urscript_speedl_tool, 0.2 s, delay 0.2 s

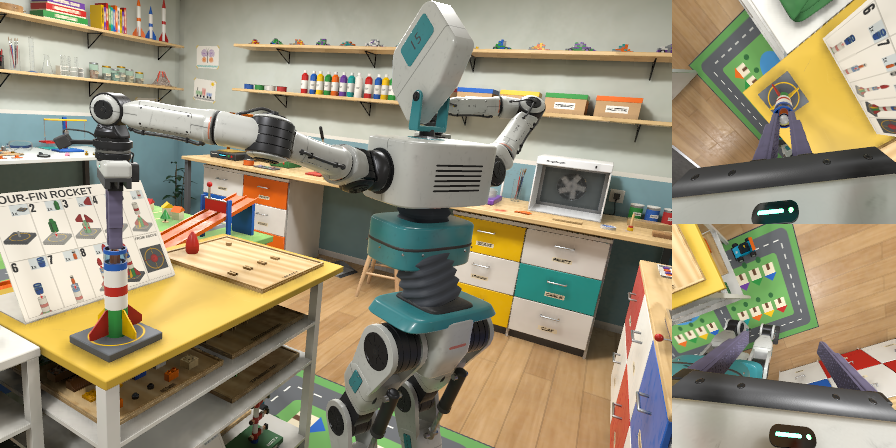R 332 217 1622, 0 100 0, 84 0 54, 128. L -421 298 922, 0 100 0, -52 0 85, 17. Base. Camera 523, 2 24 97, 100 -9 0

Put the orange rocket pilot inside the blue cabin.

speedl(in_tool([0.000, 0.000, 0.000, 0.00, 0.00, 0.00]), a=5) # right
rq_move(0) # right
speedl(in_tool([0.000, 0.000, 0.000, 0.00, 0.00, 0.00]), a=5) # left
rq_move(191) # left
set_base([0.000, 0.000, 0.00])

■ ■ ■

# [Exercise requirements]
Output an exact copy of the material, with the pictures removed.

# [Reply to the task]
urscript_speedl_tool, 0.2 s, delay 0.2 s

R 332 217 1622, 0 100 0, 84 0 54, 128. L -421 298 922, 0 100 0, -52 0 85, 17. Base. Camera 523, 2 24 97, 100 -9 0

Put the orange rocket pilot inside the blue cabin.

speedl(in_tool([0.000, 0.000, 0.000, 0.00, 0.00, 0.00]), a=5) # right
rq_move(0) # right
speedl(in_tool([0.000, 0.000, 0.000, 0.00, 0.00, 0.00]), a=5) # left
rq_move(191) # left
set_base([0.000, 0.000, 0.00])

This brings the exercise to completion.